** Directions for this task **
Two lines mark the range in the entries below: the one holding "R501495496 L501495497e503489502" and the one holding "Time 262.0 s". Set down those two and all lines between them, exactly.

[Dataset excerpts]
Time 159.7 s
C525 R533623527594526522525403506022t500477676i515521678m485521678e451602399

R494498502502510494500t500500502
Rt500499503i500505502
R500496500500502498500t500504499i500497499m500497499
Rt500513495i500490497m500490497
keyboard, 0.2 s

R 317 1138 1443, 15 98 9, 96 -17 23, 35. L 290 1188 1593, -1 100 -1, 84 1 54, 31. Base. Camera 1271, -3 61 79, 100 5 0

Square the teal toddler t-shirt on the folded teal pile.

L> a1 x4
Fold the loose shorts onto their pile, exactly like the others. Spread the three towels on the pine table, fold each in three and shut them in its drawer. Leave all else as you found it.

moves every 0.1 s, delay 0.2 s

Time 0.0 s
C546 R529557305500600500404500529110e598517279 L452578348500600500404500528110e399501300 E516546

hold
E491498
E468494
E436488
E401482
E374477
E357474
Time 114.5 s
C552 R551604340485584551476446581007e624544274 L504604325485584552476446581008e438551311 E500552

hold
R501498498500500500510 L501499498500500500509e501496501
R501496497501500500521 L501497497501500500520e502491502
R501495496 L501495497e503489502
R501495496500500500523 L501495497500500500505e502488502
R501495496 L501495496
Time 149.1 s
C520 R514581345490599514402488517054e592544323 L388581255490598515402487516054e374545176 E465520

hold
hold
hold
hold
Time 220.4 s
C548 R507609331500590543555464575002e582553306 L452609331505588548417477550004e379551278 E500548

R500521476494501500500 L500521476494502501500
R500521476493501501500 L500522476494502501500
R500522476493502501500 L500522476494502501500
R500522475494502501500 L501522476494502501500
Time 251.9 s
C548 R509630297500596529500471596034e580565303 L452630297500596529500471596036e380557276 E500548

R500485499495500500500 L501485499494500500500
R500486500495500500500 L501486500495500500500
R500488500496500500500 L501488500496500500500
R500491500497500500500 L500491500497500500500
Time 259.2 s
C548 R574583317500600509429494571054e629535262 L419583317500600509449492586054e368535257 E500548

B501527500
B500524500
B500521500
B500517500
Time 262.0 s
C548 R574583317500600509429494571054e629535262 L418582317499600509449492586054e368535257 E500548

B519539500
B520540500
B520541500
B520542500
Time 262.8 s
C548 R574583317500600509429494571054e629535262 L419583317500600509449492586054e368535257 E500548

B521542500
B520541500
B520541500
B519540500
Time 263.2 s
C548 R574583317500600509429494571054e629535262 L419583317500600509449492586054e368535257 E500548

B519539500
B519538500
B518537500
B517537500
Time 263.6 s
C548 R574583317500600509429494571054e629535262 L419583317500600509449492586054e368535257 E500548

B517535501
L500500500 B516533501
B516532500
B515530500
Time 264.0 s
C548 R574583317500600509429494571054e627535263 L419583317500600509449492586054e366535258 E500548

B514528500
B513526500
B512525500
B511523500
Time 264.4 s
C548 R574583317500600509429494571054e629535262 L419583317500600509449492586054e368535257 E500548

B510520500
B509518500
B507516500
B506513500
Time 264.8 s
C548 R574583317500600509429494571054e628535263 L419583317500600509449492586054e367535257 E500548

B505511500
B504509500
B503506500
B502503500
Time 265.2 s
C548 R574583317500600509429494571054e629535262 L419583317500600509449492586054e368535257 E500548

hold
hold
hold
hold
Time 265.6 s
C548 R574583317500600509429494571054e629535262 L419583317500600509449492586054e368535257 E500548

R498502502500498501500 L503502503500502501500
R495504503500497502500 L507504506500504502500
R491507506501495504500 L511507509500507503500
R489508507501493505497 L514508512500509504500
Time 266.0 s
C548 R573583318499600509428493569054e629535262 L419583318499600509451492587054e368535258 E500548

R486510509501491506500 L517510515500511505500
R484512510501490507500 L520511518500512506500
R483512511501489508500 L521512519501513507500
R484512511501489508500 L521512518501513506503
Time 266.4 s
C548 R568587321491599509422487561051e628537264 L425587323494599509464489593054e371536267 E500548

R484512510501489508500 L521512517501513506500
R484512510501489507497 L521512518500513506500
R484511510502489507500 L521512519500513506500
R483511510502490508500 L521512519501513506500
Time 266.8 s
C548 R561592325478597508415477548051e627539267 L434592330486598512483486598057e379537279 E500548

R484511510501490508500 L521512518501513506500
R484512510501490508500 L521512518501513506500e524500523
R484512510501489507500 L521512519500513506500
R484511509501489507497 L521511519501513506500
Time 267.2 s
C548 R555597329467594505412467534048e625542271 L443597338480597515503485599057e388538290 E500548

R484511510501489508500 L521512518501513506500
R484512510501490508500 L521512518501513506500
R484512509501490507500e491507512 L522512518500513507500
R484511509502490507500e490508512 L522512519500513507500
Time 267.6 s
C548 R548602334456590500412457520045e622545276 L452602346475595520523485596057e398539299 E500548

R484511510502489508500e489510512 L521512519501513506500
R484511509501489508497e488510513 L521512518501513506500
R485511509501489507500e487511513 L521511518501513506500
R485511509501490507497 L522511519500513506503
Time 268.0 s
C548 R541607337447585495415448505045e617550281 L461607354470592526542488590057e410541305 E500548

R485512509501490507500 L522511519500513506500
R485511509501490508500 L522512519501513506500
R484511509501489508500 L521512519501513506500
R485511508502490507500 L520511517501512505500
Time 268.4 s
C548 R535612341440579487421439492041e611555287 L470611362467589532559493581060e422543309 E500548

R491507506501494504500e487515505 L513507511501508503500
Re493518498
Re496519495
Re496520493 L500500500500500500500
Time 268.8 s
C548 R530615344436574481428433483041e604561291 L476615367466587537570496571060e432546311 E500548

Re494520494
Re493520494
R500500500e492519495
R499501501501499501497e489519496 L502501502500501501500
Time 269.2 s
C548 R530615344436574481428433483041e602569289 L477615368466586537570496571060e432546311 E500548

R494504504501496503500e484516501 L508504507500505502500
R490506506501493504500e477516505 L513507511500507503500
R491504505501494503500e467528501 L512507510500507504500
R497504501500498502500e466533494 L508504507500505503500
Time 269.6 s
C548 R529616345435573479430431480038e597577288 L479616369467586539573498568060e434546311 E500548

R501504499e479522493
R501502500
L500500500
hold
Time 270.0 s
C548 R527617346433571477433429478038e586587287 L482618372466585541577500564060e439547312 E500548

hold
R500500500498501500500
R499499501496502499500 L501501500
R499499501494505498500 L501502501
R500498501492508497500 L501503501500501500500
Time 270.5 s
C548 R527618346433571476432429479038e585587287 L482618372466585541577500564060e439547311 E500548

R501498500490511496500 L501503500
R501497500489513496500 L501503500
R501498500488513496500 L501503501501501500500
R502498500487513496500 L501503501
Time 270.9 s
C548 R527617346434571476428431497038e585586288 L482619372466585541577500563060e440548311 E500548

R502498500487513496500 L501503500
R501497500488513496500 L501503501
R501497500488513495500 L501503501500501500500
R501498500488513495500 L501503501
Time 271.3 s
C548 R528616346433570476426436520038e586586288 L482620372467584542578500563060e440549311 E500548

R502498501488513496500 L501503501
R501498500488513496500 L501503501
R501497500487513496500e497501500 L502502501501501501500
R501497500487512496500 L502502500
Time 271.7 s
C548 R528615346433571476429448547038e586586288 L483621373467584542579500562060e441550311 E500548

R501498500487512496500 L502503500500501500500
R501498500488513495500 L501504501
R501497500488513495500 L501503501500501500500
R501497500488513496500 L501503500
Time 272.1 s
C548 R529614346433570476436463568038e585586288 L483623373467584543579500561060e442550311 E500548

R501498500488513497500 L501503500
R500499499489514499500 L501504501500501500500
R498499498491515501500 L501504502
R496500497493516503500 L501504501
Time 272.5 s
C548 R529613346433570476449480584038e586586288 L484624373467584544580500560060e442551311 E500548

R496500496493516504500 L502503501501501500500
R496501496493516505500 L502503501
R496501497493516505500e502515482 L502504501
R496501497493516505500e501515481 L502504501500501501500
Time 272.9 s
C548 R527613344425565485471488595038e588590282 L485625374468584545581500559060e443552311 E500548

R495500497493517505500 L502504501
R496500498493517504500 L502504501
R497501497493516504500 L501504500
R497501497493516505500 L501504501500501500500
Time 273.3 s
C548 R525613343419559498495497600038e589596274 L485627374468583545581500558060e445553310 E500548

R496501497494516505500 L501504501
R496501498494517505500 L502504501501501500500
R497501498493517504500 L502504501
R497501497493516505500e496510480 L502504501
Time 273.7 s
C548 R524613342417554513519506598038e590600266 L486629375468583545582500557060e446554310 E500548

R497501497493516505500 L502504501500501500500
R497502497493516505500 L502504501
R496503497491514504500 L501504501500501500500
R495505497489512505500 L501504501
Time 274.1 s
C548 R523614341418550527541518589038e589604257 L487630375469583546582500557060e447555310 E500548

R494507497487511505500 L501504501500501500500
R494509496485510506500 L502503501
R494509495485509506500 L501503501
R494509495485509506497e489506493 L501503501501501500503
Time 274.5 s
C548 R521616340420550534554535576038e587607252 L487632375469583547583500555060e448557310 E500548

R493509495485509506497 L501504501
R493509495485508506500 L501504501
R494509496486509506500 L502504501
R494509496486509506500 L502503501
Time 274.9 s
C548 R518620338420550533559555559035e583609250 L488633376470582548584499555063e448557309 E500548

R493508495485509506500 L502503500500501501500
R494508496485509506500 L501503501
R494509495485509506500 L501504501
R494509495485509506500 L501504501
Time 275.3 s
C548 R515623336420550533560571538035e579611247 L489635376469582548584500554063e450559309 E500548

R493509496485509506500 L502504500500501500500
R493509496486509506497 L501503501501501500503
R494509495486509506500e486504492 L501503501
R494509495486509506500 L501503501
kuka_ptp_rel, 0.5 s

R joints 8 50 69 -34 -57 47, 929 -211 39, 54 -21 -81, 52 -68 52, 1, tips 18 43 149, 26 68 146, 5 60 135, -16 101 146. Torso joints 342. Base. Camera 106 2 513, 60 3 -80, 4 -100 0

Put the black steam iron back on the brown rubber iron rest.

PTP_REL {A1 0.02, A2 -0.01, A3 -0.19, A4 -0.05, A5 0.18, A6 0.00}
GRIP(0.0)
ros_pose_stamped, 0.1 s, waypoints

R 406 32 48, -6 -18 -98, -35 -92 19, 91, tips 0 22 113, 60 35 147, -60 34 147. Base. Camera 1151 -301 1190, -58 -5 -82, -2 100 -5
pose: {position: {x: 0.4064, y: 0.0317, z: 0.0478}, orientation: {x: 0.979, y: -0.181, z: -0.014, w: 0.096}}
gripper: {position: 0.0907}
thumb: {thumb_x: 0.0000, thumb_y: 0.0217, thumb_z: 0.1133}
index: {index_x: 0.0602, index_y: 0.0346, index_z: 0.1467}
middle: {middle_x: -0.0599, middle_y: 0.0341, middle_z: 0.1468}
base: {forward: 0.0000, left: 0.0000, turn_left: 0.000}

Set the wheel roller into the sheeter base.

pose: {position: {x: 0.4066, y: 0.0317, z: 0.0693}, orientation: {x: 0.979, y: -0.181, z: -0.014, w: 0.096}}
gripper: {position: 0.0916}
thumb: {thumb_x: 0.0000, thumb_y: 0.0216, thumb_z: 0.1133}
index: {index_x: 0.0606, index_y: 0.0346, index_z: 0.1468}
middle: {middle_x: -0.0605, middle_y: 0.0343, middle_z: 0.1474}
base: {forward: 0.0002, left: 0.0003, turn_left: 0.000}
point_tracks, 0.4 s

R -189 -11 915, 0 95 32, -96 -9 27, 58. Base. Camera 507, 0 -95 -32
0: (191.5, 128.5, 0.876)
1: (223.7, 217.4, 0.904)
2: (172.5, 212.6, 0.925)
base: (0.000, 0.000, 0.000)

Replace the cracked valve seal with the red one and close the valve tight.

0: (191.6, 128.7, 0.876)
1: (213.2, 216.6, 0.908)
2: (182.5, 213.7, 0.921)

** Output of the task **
R501495496 L501495497e503489502
R501495496500500500523 L501495497500500500505e502488502
R501495496 L501495496
Time 149.1 s
C520 R514581345490599514402488517054e592544323 L388581255490598515402487516054e374545176 E465520

hold
hold
hold
hold
Time 220.4 s
C548 R507609331500590543555464575002e582553306 L452609331505588548417477550004e379551278 E500548

R500521476494501500500 L500521476494502501500
R500521476493501501500 L500522476494502501500
R500522476493502501500 L500522476494502501500
R500522475494502501500 L501522476494502501500
Time 251.9 s
C548 R509630297500596529500471596034e580565303 L452630297500596529500471596036e380557276 E500548

R500485499495500500500 L501485499494500500500
R500486500495500500500 L501486500495500500500
R500488500496500500500 L501488500496500500500
R500491500497500500500 L500491500497500500500
Time 259.2 s
C548 R574583317500600509429494571054e629535262 L419583317500600509449492586054e368535257 E500548

B501527500
B500524500
B500521500
B500517500
Time 262.0 s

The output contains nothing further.